The government’s hierarchies are so thickened by needless layers that departments and agencies cannot provide the kind of work that today’s talented youth expects. Anyone who thinks that the huge pay increase by the Sixth Pay Commission has turned the tide in drawing talent should think again. All things being equal, the pay might pull in the occasional bright candidate. But all things are not equal. Governments are usually far behind the private and non-profit sectors in offering challenging work, professional atmosphere and a conducive ambience. Nevertheless, there is competition-by-volume for entry into civil services and all posts invariably get filled up. This is largely due to power-perk hunting and the safety and security of a government job where mediocrity prevails.

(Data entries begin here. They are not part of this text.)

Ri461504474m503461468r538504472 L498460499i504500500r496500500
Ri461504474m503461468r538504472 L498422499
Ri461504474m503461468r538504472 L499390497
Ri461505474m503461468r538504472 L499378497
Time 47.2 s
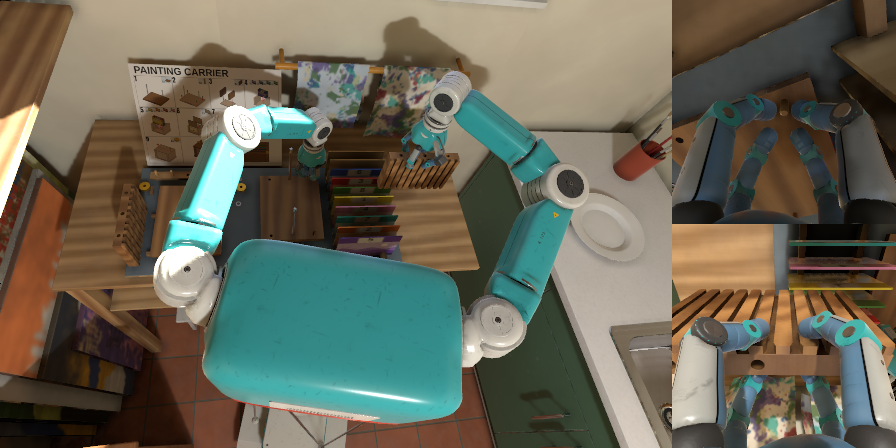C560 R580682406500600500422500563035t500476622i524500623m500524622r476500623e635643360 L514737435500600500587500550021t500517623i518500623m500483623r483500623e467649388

GOVERNMENTS at all levels have neglected the career development process for decades, allowing departments and agencies to ignore the steady calcification of career paths and erosion of learning opportunities. Remedies could include a flatter, leaner, more agile government; well-defined career paths; stable tenures coupled with dynamic rotational assignments; and performance-related promotions. In short, if the ‘Modi’fied governance model is to be effectively implemented, the IAS should transform itself into a ‘new public service’ responsive to the democratic and developmental imperatives of India.
Even if the IAS officers adopt the ‘new public service’ mantra, they will not be able to deliver the kind of governance Modi wants. The reason is that in all central ministries, they are surrounded by a vast hidden work-force of legislators, rent-seekers, party activists, contractors and hangers-on. Most of these busybodies clothe themselves with designations such as OSD, private secretary, personal secretary, constituency manager, and so on, self-appoint themselves and even print visiting cards with the Ashoka Chakra to flaunt their ‘rank and status’. Some of them even impersonate and resort to blackmailing.
These touts, fakes and frauds first distance the public and the civil servants from the minister. Then everything, including meeting the minister, comes at a price. Even the IAS officers are forced to go through them if they are to interact with the minister. This is the root cause for the all-pervading corruption and misgovernance that marked the downfall of the UPA government. But despite the Modi takeover, this rot is still subsisting and lecherous characters have already surrounded the new ministers!
Prime Minister Narendra Modi should root out the menace of touts, fakes and frauds in the ministries if he wants to build confidence in the bureaucracy and provide freedom and incentive for them to innovate and deliver. The sooner it is donethe better, if India’s ‘Modi’fiedgovernance is to take off!